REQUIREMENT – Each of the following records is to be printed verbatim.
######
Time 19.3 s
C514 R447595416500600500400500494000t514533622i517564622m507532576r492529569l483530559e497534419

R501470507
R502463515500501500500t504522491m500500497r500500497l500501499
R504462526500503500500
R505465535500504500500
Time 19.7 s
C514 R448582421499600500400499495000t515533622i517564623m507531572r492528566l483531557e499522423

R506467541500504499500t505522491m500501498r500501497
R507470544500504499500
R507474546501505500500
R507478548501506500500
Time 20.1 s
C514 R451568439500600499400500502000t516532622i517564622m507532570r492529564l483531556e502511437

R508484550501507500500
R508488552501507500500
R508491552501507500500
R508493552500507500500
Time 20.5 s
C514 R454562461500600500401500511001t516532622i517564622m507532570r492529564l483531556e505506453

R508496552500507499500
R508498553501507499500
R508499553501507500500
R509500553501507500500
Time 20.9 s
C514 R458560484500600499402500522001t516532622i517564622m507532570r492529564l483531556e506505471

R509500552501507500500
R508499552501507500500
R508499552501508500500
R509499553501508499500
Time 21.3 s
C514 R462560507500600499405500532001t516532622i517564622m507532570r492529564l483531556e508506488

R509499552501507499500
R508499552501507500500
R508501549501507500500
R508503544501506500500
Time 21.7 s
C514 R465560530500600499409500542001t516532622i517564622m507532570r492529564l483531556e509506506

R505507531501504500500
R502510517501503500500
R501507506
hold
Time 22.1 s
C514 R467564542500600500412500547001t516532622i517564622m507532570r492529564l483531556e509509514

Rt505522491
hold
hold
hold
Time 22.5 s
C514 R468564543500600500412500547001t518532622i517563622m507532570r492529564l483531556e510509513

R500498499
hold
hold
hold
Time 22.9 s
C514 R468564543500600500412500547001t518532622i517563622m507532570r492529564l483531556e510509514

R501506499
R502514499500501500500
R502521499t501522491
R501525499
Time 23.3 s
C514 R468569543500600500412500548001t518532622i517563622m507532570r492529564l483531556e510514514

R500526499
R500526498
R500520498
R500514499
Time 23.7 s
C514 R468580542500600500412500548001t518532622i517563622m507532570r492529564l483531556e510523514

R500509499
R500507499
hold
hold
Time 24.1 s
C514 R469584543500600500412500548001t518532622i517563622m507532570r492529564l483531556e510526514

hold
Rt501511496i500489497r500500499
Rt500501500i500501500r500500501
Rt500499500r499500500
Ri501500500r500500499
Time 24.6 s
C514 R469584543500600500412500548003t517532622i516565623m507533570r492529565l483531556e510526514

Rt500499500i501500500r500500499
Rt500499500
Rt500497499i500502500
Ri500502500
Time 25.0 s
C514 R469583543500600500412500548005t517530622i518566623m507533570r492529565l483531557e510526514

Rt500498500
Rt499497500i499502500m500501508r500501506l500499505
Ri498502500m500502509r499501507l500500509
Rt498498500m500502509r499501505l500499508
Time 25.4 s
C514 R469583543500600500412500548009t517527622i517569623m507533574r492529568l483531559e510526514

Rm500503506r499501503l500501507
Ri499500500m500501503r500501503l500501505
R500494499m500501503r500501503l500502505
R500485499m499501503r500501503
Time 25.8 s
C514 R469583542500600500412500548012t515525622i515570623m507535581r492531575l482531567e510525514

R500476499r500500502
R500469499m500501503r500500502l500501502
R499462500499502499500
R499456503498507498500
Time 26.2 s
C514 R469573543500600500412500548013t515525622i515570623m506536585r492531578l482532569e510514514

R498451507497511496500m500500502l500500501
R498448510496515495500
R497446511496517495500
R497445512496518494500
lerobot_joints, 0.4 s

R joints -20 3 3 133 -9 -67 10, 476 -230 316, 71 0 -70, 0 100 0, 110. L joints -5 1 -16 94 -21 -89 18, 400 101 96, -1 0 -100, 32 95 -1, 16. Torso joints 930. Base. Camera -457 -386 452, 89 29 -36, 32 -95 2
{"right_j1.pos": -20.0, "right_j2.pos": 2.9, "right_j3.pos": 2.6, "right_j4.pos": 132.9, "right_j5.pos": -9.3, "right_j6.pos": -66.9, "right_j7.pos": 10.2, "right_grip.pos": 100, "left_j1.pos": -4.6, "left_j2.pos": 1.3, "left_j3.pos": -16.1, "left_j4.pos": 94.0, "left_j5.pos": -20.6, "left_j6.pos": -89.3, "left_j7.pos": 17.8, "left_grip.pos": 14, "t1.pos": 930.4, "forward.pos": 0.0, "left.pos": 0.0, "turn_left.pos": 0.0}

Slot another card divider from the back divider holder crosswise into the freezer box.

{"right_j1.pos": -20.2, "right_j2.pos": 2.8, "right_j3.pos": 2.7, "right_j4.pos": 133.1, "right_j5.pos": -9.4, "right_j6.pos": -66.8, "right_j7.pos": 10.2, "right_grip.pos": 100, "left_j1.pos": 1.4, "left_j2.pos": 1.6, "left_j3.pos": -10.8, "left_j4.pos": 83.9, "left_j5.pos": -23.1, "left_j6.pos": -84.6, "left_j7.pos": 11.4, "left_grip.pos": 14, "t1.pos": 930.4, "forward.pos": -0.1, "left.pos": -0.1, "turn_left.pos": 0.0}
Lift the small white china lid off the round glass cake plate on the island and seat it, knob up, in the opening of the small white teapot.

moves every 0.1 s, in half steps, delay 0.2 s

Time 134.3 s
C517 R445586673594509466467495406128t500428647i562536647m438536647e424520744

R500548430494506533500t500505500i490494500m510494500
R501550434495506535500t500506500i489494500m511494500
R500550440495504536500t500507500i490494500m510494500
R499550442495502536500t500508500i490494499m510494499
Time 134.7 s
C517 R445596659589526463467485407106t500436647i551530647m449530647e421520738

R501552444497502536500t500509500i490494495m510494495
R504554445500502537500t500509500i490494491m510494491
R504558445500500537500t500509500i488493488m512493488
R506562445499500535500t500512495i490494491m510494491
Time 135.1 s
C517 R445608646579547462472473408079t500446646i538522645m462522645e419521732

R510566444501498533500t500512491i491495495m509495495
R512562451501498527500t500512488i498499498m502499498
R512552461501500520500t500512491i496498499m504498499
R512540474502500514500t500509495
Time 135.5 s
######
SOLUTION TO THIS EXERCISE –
Time 19.3 s
C514 R447595416500600500400500494000t514533622i517564622m507532576r492529569l483530559e497534419

R501470507
R502463515500501500500t504522491m500500497r500500497l500501499
R504462526500503500500
R505465535500504500500
Time 19.7 s
C514 R448582421499600500400499495000t515533622i517564623m507531572r492528566l483531557e499522423

R506467541500504499500t505522491m500501498r500501497
R507470544500504499500
R507474546501505500500
R507478548501506500500
Time 20.1 s
C514 R451568439500600499400500502000t516532622i517564622m507532570r492529564l483531556e502511437

R508484550501507500500
R508488552501507500500
R508491552501507500500
R508493552500507500500
Time 20.5 s
C514 R454562461500600500401500511001t516532622i517564622m507532570r492529564l483531556e505506453

R508496552500507499500
R508498553501507499500
R508499553501507500500
R509500553501507500500
Time 20.9 s
C514 R458560484500600499402500522001t516532622i517564622m507532570r492529564l483531556e506505471

R509500552501507500500
R508499552501507500500
R508499552501508500500
R509499553501508499500
Time 21.3 s
C514 R462560507500600499405500532001t516532622i517564622m507532570r492529564l483531556e508506488

R509499552501507499500
R508499552501507500500
R508501549501507500500
R508503544501506500500
Time 21.7 s
C514 R465560530500600499409500542001t516532622i517564622m507532570r492529564l483531556e509506506

R505507531501504500500
R502510517501503500500
R501507506
hold
Time 22.1 s
C514 R467564542500600500412500547001t516532622i517564622m507532570r492529564l483531556e509509514

Rt505522491
hold
hold
hold
Time 22.5 s
C514 R468564543500600500412500547001t518532622i517563622m507532570r492529564l483531556e510509513

R500498499
hold
hold
hold
Time 22.9 s
C514 R468564543500600500412500547001t518532622i517563622m507532570r492529564l483531556e510509514

R501506499
R502514499500501500500
R502521499t501522491
R501525499
Time 23.3 s
C514 R468569543500600500412500548001t518532622i517563622m507532570r492529564l483531556e510514514

R500526499
R500526498
R500520498
R500514499
Time 23.7 s
C514 R468580542500600500412500548001t518532622i517563622m507532570r492529564l483531556e510523514

R500509499
R500507499
hold
hold
Time 24.1 s
C514 R469584543500600500412500548001t518532622i517563622m507532570r492529564l483531556e510526514

hold
Rt501511496i500489497r500500499
Rt500501500i500501500r500500501
Rt500499500r499500500
Ri501500500r500500499
Time 24.6 s
C514 R469584543500600500412500548003t517532622i516565623m507533570r492529565l483531556e510526514

Rt500499500i501500500r500500499
Rt500499500
Rt500497499i500502500
Ri500502500
Time 25.0 s
C514 R469583543500600500412500548005t517530622i518566623m507533570r492529565l483531557e510526514

Rt500498500
Rt499497500i499502500m500501508r500501506l500499505
Ri498502500m500502509r499501507l500500509
Rt498498500m500502509r499501505l500499508
Time 25.4 s
C514 R469583543500600500412500548009t517527622i517569623m507533574r492529568l483531559e510526514

Rm500503506r499501503l500501507
Ri499500500m500501503r500501503l500501505
R500494499m500501503r500501503l500502505
R500485499m499501503r500501503
Time 25.8 s
C514 R469583542500600500412500548012t515525622i515570623m507535581r492531575l482531567e510525514

R500476499r500500502
R500469499m500501503r500500502l500501502
R499462500499502499500
R499456503498507498500
Time 26.2 s
C514 R469573543500600500412500548013t515525622i515570623m506536585r492531578l482532569e510514514

R498451507497511496500m500500502l500500501
R498448510496515495500
R497446511496517495500
R497445512496518494500
lerobot_joints, 0.4 s

R joints -20 3 3 133 -9 -67 10, 476 -230 316, 71 0 -70, 0 100 0, 110. L joints -5 1 -16 94 -21 -89 18, 400 101 96, -1 0 -100, 32 95 -1, 16. Torso joints 930. Base. Camera -457 -386 452, 89 29 -36, 32 -95 2
{"right_j1.pos": -20.0, "right_j2.pos": 2.9, "right_j3.pos": 2.6, "right_j4.pos": 132.9, "right_j5.pos": -9.3, "right_j6.pos": -66.9, "right_j7.pos": 10.2, "right_grip.pos": 100, "left_j1.pos": -4.6, "left_j2.pos": 1.3, "left_j3.pos": -16.1, "left_j4.pos": 94.0, "left_j5.pos": -20.6, "left_j6.pos": -89.3, "left_j7.pos": 17.8, "left_grip.pos": 14, "t1.pos": 930.4, "forward.pos": 0.0, "left.pos": 0.0, "turn_left.pos": 0.0}

Slot another card divider from the back divider holder crosswise into the freezer box.

{"right_j1.pos": -20.2, "right_j2.pos": 2.8, "right_j3.pos": 2.7, "right_j4.pos": 133.1, "right_j5.pos": -9.4, "right_j6.pos": -66.8, "right_j7.pos": 10.2, "right_grip.pos": 100, "left_j1.pos": 1.4, "left_j2.pos": 1.6, "left_j3.pos": -10.8, "left_j4.pos": 83.9, "left_j5.pos": -23.1, "left_j6.pos": -84.6, "left_j7.pos": 11.4, "left_grip.pos": 14, "t1.pos": 930.4, "forward.pos": -0.1, "left.pos": -0.1, "turn_left.pos": 0.0}
Lift the small white china lid off the round glass cake plate on the island and seat it, knob up, in the opening of the small white teapot.

moves every 0.1 s, in half steps, delay 0.2 s

Time 134.3 s
C517 R445586673594509466467495406128t500428647i562536647m438536647e424520744

R500548430494506533500t500505500i490494500m510494500
R501550434495506535500t500506500i489494500m511494500
R500550440495504536500t500507500i490494500m510494500
R499550442495502536500t500508500i490494499m510494499
Time 134.7 s
C517 R445596659589526463467485407106t500436647i551530647m449530647e421520738

R501552444497502536500t500509500i490494495m510494495
R504554445500502537500t500509500i490494491m510494491
R504558445500500537500t500509500i488493488m512493488
R506562445499500535500t500512495i490494491m510494491
Time 135.1 s
C517 R445608646579547462472473408079t500446646i538522645m462522645e419521732

R510566444501498533500t500512491i491495495m509495495
R512562451501498527500t500512488i498499498m502499498
R512552461501500520500t500512491i496498499m504498499
R512540474502500514500t500509495
Time 135.5 s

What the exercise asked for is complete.